Pharmaceutical prices are dominating public concerns about health care, according to a recent poll by the Kaiser Family Foundation that shows three-quarters of Americans support limiting how much drug companies can charge for high-cost drugs. So it’s especially disappointing to see that the first imitators of a new generation of biologic cancer drugs approved for the U.S. market will be started with a discount only about 3% below the innovator’s cost to Medicare.
The new drugs, called biosimilars, are meant to imitate the effect in patients of large-molecule biologic drugs containing uniquely engineered proteins. It’s not possible to stamp out exact copies of the drugs, as it is with chemically-based generic medicines such as statins, because biologics contain unique, living proteins. Hence the term, “biosimilar.” Biologics also must be administered by physicians through injection or infusion because of the size of the molecules, adding to their costs.
In a column earlier this year, I wrote about the expectation that the Food and Drug Administration (FDA) would approve Zarxio, a drug that is biologically similar to Amgen AMGN +0.66%’s Neupogen, as the first biosimilar to reach the U.S. market. Neupogen® is injected as part of the treatment for cancer patients receiving chemotherapy, for patients with abnormally low counts of white blood cells, and other indications.

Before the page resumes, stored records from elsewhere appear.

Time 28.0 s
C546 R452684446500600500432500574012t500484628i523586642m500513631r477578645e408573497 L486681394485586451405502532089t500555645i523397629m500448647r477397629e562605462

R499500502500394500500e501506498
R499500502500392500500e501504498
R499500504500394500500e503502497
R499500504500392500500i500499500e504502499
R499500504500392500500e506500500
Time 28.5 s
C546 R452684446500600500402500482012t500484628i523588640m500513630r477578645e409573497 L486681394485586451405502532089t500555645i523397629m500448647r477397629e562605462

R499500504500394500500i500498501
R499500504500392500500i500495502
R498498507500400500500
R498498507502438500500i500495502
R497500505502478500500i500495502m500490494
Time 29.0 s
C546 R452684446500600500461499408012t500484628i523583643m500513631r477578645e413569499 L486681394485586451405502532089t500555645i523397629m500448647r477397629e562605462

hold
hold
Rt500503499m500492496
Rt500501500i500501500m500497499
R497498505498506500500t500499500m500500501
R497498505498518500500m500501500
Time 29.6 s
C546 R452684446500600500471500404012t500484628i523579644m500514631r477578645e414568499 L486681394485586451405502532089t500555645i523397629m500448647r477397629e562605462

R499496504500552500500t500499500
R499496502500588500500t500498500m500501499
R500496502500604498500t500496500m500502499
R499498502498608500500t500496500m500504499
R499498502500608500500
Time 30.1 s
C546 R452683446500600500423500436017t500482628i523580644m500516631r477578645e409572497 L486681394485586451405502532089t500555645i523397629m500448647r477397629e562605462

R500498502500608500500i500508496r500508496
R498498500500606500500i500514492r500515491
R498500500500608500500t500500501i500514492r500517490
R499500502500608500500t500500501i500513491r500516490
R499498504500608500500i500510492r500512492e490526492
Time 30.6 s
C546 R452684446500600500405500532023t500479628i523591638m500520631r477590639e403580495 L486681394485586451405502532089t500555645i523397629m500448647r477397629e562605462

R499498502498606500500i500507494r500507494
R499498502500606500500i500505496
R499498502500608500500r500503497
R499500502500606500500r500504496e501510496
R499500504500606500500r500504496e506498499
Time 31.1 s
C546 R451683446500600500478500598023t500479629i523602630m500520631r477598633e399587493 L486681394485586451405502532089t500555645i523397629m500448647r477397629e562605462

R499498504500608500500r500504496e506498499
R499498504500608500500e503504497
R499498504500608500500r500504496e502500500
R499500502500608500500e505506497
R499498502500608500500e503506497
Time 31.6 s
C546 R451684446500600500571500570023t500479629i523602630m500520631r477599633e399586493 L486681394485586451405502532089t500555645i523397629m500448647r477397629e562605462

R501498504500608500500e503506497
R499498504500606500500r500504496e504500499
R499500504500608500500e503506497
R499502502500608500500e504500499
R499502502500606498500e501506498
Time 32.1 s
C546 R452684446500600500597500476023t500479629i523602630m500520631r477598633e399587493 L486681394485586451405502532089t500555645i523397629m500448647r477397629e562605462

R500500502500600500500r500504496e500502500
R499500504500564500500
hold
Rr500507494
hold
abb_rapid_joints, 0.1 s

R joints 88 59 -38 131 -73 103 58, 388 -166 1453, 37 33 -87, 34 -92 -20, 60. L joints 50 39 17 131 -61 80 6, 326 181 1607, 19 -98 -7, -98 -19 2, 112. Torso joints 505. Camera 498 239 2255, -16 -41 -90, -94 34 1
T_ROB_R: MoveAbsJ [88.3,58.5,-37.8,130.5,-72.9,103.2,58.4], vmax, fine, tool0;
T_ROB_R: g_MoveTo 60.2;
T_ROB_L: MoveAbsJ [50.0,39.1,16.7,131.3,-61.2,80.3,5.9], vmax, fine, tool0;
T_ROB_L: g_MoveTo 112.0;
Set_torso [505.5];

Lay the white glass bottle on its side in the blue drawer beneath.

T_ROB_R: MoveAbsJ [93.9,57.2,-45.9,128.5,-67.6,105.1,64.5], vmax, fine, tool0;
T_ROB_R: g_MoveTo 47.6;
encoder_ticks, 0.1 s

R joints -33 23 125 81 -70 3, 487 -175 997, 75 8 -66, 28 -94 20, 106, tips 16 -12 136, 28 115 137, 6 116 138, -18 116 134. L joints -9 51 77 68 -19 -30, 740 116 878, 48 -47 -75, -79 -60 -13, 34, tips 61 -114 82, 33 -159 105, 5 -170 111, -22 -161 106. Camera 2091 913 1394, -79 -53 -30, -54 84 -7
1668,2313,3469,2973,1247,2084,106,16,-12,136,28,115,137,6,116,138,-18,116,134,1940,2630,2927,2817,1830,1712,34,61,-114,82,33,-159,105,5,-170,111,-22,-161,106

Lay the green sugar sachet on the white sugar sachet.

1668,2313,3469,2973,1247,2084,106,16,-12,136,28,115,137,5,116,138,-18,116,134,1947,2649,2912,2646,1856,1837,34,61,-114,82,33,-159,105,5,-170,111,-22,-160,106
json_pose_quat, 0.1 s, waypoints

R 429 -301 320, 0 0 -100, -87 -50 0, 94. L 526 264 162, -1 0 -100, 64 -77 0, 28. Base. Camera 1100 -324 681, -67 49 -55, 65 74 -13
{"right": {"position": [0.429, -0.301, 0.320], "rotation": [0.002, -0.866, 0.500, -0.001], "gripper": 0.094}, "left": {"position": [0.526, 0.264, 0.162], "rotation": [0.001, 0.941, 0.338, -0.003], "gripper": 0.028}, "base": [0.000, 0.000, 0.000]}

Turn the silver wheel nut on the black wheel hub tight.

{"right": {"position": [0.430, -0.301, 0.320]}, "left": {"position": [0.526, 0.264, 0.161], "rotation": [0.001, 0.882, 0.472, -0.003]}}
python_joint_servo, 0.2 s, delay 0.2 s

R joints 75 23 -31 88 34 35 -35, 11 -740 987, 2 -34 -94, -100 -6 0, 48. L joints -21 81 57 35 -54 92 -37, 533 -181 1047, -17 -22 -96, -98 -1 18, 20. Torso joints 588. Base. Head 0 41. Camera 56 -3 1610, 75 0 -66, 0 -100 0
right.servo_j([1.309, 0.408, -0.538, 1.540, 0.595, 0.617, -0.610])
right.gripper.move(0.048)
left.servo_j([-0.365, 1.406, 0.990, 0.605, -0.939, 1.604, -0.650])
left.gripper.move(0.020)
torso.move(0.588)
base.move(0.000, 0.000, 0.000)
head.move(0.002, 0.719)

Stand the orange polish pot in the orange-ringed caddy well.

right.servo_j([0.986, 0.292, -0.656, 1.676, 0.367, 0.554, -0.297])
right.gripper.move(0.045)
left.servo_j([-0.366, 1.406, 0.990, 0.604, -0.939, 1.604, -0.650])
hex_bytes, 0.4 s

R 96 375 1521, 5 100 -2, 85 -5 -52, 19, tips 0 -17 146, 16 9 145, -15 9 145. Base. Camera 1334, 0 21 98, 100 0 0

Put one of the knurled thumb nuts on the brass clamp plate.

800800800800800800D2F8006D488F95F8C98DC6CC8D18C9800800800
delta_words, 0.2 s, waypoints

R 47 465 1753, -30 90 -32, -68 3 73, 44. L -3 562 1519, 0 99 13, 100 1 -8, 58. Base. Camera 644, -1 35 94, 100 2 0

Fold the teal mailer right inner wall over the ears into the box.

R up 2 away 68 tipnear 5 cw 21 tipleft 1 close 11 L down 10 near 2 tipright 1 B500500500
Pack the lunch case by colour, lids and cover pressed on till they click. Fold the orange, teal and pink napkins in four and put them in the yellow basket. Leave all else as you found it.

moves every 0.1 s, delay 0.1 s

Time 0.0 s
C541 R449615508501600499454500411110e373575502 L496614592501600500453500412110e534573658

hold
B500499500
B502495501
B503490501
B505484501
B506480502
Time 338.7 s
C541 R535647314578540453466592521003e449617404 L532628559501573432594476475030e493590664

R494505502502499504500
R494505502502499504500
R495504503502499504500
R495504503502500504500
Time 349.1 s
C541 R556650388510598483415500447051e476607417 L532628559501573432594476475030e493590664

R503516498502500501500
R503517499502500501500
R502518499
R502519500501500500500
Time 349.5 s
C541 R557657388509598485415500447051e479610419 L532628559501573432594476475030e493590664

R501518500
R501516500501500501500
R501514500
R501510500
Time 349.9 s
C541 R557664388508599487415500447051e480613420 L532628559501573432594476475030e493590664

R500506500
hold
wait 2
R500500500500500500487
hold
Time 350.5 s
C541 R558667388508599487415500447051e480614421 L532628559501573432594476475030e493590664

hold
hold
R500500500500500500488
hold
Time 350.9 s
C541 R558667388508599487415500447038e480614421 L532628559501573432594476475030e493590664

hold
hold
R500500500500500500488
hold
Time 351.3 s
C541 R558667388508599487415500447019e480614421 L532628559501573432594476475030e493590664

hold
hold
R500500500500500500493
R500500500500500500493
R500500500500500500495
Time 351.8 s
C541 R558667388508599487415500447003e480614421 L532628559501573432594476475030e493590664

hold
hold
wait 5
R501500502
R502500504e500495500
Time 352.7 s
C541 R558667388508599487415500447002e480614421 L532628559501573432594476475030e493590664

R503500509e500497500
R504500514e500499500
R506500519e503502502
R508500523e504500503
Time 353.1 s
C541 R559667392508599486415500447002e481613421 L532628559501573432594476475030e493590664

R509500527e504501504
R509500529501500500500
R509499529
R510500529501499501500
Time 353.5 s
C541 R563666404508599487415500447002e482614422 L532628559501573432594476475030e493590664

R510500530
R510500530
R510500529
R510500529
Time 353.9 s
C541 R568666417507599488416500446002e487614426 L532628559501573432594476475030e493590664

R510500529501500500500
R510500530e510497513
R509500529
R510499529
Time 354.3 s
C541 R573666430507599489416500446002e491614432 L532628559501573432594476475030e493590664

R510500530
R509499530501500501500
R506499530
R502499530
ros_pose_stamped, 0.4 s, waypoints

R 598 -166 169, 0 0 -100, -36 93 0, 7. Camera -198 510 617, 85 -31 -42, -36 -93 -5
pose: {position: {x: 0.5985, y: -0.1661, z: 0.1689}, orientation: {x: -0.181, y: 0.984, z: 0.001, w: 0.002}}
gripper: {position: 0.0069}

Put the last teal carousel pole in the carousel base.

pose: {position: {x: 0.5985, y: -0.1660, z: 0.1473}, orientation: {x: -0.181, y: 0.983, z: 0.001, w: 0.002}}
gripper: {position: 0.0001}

Zarxio is a product of Sandoz Inc. which already sells its Neupogenbiosimilars in more than 40 countries outside the United States. Sandoz just received approval to start selling Zarxio in the U.S.
Mark McCamish, Sandoz’s global head of biopharmaceuticals and oncology injectables development, had earlier told an FDA panel that sometimes the product might be priced “at parity” but that overall Zarxio would save the system money through rebates or other mechanisms. Under Medicare’s payment system, established physician-injected drugs like Neupogen are paid based on a market-based payment mechanism (which includes discounts and rebates).
The Washington Post reports that the initial pricing for a dose of Zarxio ($438.98) will be about 15% less than Neupogen ($516.45). But the average sales price of Neupogen, which is the basis for its Medicare payment amount, is about $449.81. That means the Zarxio biosimilar represents just a 2.4% savings at launch. That’s hardly what legislators keeping tabs on Medicare and other federal spending had expected when the biosimilar pathway was created.